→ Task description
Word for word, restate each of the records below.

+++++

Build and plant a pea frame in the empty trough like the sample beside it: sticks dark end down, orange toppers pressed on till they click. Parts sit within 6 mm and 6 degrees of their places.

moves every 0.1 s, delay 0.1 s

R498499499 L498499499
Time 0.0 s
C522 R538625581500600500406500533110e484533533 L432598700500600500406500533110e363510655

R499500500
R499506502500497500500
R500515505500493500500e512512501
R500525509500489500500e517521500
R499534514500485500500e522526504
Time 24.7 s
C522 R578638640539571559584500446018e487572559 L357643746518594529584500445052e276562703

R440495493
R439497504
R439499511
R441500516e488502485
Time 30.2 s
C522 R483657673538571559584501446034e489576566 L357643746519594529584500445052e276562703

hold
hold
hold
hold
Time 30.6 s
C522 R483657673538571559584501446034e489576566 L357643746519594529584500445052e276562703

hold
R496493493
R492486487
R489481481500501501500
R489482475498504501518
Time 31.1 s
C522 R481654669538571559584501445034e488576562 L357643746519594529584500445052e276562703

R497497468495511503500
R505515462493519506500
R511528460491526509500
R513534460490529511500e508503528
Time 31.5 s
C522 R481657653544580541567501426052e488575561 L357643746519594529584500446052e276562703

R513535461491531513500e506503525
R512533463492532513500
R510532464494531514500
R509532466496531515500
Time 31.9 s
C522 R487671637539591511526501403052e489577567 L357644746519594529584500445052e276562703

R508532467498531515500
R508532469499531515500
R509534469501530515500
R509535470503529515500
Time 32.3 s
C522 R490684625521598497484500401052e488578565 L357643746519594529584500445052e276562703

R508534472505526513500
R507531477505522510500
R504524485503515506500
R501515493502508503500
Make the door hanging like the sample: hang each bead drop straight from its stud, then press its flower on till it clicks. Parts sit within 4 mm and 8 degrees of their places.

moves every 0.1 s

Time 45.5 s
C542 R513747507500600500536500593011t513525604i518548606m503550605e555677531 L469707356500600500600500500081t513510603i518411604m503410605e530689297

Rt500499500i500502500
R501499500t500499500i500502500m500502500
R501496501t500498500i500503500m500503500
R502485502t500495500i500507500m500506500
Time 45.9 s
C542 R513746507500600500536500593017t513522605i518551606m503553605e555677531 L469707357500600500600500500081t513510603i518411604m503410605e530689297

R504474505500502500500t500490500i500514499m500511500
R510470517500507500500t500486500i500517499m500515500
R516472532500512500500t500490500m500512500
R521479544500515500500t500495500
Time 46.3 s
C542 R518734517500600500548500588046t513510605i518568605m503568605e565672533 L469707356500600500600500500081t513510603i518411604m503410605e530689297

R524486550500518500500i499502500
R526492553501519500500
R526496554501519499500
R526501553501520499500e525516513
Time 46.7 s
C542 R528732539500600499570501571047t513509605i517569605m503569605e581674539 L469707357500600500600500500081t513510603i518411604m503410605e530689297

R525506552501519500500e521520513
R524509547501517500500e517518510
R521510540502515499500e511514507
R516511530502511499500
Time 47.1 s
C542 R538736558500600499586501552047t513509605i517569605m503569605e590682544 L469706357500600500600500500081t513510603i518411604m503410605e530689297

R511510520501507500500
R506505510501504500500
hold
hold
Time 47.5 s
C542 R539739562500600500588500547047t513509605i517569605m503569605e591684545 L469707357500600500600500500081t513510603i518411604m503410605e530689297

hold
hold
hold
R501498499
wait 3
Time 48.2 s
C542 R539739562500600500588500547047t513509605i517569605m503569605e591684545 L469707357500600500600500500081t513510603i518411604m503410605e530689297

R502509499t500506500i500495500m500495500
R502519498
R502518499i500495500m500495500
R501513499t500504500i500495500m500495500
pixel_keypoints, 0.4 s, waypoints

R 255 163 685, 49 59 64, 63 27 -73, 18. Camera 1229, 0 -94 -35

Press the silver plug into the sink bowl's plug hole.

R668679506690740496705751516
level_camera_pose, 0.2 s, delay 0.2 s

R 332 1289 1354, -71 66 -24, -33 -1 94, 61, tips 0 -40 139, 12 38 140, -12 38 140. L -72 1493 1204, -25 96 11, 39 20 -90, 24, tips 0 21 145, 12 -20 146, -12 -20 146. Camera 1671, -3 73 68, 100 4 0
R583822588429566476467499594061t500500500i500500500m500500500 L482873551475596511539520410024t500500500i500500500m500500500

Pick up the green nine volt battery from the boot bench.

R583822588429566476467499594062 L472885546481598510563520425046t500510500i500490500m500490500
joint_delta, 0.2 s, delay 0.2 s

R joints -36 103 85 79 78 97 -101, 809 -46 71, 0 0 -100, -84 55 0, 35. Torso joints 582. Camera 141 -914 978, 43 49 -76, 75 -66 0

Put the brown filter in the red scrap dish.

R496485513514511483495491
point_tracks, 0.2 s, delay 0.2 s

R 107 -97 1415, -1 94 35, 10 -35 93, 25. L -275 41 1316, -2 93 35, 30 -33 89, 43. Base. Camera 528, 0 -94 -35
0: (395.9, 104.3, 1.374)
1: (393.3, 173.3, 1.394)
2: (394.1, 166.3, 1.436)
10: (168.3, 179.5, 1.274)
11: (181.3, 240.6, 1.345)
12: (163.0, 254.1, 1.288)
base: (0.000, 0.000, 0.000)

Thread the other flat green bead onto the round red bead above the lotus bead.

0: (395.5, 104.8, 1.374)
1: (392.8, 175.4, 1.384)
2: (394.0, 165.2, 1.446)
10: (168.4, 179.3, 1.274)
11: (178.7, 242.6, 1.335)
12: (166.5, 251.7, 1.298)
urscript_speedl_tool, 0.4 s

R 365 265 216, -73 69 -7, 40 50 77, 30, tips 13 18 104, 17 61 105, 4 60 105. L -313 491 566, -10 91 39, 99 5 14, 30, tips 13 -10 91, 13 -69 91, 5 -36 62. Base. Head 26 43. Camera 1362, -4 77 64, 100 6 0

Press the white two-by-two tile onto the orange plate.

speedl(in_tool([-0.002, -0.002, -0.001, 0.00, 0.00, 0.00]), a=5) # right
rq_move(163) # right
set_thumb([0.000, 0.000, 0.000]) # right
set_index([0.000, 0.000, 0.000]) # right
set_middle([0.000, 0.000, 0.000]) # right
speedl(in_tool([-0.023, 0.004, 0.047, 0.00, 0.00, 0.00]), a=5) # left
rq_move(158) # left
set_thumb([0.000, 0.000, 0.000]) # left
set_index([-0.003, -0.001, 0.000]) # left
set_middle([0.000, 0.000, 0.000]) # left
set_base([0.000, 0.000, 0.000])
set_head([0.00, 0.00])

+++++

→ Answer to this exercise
Build and plant a pea frame in the empty trough like the sample beside it: sticks dark end down, orange toppers pressed on till they click. Parts sit within 6 mm and 6 degrees of their places.

moves every 0.1 s, delay 0.1 s

R498499499 L498499499
Time 0.0 s
C522 R538625581500600500406500533110e484533533 L432598700500600500406500533110e363510655

R499500500
R499506502500497500500
R500515505500493500500e512512501
R500525509500489500500e517521500
R499534514500485500500e522526504
Time 24.7 s
C522 R578638640539571559584500446018e487572559 L357643746518594529584500445052e276562703

R440495493
R439497504
R439499511
R441500516e488502485
Time 30.2 s
C522 R483657673538571559584501446034e489576566 L357643746519594529584500445052e276562703

hold
hold
hold
hold
Time 30.6 s
C522 R483657673538571559584501446034e489576566 L357643746519594529584500445052e276562703

hold
R496493493
R492486487
R489481481500501501500
R489482475498504501518
Time 31.1 s
C522 R481654669538571559584501445034e488576562 L357643746519594529584500445052e276562703

R497497468495511503500
R505515462493519506500
R511528460491526509500
R513534460490529511500e508503528
Time 31.5 s
C522 R481657653544580541567501426052e488575561 L357643746519594529584500446052e276562703

R513535461491531513500e506503525
R512533463492532513500
R510532464494531514500
R509532466496531515500
Time 31.9 s
C522 R487671637539591511526501403052e489577567 L357644746519594529584500445052e276562703

R508532467498531515500
R508532469499531515500
R509534469501530515500
R509535470503529515500
Time 32.3 s
C522 R490684625521598497484500401052e488578565 L357643746519594529584500445052e276562703

R508534472505526513500
R507531477505522510500
R504524485503515506500
R501515493502508503500
Make the door hanging like the sample: hang each bead drop straight from its stud, then press its flower on till it clicks. Parts sit within 4 mm and 8 degrees of their places.

moves every 0.1 s

Time 45.5 s
C542 R513747507500600500536500593011t513525604i518548606m503550605e555677531 L469707356500600500600500500081t513510603i518411604m503410605e530689297

Rt500499500i500502500
R501499500t500499500i500502500m500502500
R501496501t500498500i500503500m500503500
R502485502t500495500i500507500m500506500
Time 45.9 s
C542 R513746507500600500536500593017t513522605i518551606m503553605e555677531 L469707357500600500600500500081t513510603i518411604m503410605e530689297

R504474505500502500500t500490500i500514499m500511500
R510470517500507500500t500486500i500517499m500515500
R516472532500512500500t500490500m500512500
R521479544500515500500t500495500
Time 46.3 s
C542 R518734517500600500548500588046t513510605i518568605m503568605e565672533 L469707356500600500600500500081t513510603i518411604m503410605e530689297

R524486550500518500500i499502500
R526492553501519500500
R526496554501519499500
R526501553501520499500e525516513
Time 46.7 s
C542 R528732539500600499570501571047t513509605i517569605m503569605e581674539 L469707357500600500600500500081t513510603i518411604m503410605e530689297

R525506552501519500500e521520513
R524509547501517500500e517518510
R521510540502515499500e511514507
R516511530502511499500
Time 47.1 s
C542 R538736558500600499586501552047t513509605i517569605m503569605e590682544 L469706357500600500600500500081t513510603i518411604m503410605e530689297

R511510520501507500500
R506505510501504500500
hold
hold
Time 47.5 s
C542 R539739562500600500588500547047t513509605i517569605m503569605e591684545 L469707357500600500600500500081t513510603i518411604m503410605e530689297

hold
hold
hold
R501498499
wait 3
Time 48.2 s
C542 R539739562500600500588500547047t513509605i517569605m503569605e591684545 L469707357500600500600500500081t513510603i518411604m503410605e530689297

R502509499t500506500i500495500m500495500
R502519498
R502518499i500495500m500495500
R501513499t500504500i500495500m500495500
pixel_keypoints, 0.4 s, waypoints

R 255 163 685, 49 59 64, 63 27 -73, 18. Camera 1229, 0 -94 -35

Press the silver plug into the sink bowl's plug hole.

R668679506690740496705751516
level_camera_pose, 0.2 s, delay 0.2 s

R 332 1289 1354, -71 66 -24, -33 -1 94, 61, tips 0 -40 139, 12 38 140, -12 38 140. L -72 1493 1204, -25 96 11, 39 20 -90, 24, tips 0 21 145, 12 -20 146, -12 -20 146. Camera 1671, -3 73 68, 100 4 0
R583822588429566476467499594061t500500500i500500500m500500500 L482873551475596511539520410024t500500500i500500500m500500500

Pick up the green nine volt battery from the boot bench.

R583822588429566476467499594062 L472885546481598510563520425046t500510500i500490500m500490500
joint_delta, 0.2 s, delay 0.2 s

R joints -36 103 85 79 78 97 -101, 809 -46 71, 0 0 -100, -84 55 0, 35. Torso joints 582. Camera 141 -914 978, 43 49 -76, 75 -66 0

Put the brown filter in the red scrap dish.

R496485513514511483495491
point_tracks, 0.2 s, delay 0.2 s

R 107 -97 1415, -1 94 35, 10 -35 93, 25. L -275 41 1316, -2 93 35, 30 -33 89, 43. Base. Camera 528, 0 -94 -35
0: (395.9, 104.3, 1.374)
1: (393.3, 173.3, 1.394)
2: (394.1, 166.3, 1.436)
10: (168.3, 179.5, 1.274)
11: (181.3, 240.6, 1.345)
12: (163.0, 254.1, 1.288)
base: (0.000, 0.000, 0.000)

Thread the other flat green bead onto the round red bead above the lotus bead.

0: (395.5, 104.8, 1.374)
1: (392.8, 175.4, 1.384)
2: (394.0, 165.2, 1.446)
10: (168.4, 179.3, 1.274)
11: (178.7, 242.6, 1.335)
12: (166.5, 251.7, 1.298)
urscript_speedl_tool, 0.4 s

R 365 265 216, -73 69 -7, 40 50 77, 30, tips 13 18 104, 17 61 105, 4 60 105. L -313 491 566, -10 91 39, 99 5 14, 30, tips 13 -10 91, 13 -69 91, 5 -36 62. Base. Head 26 43. Camera 1362, -4 77 64, 100 6 0

Press the white two-by-two tile onto the orange plate.

speedl(in_tool([-0.002, -0.002, -0.001, 0.00, 0.00, 0.00]), a=5) # right
rq_move(163) # right
set_thumb([0.000, 0.000, 0.000]) # right
set_index([0.000, 0.000, 0.000]) # right
set_middle([0.000, 0.000, 0.000]) # right
speedl(in_tool([-0.023, 0.004, 0.047, 0.00, 0.00, 0.00]), a=5) # left
rq_move(158) # left
set_thumb([0.000, 0.000, 0.000]) # left
set_index([-0.003, -0.001, 0.000]) # left
set_middle([0.000, 0.000, 0.000]) # left
set_base([0.000, 0.000, 0.000])
set_head([0.00, 0.00])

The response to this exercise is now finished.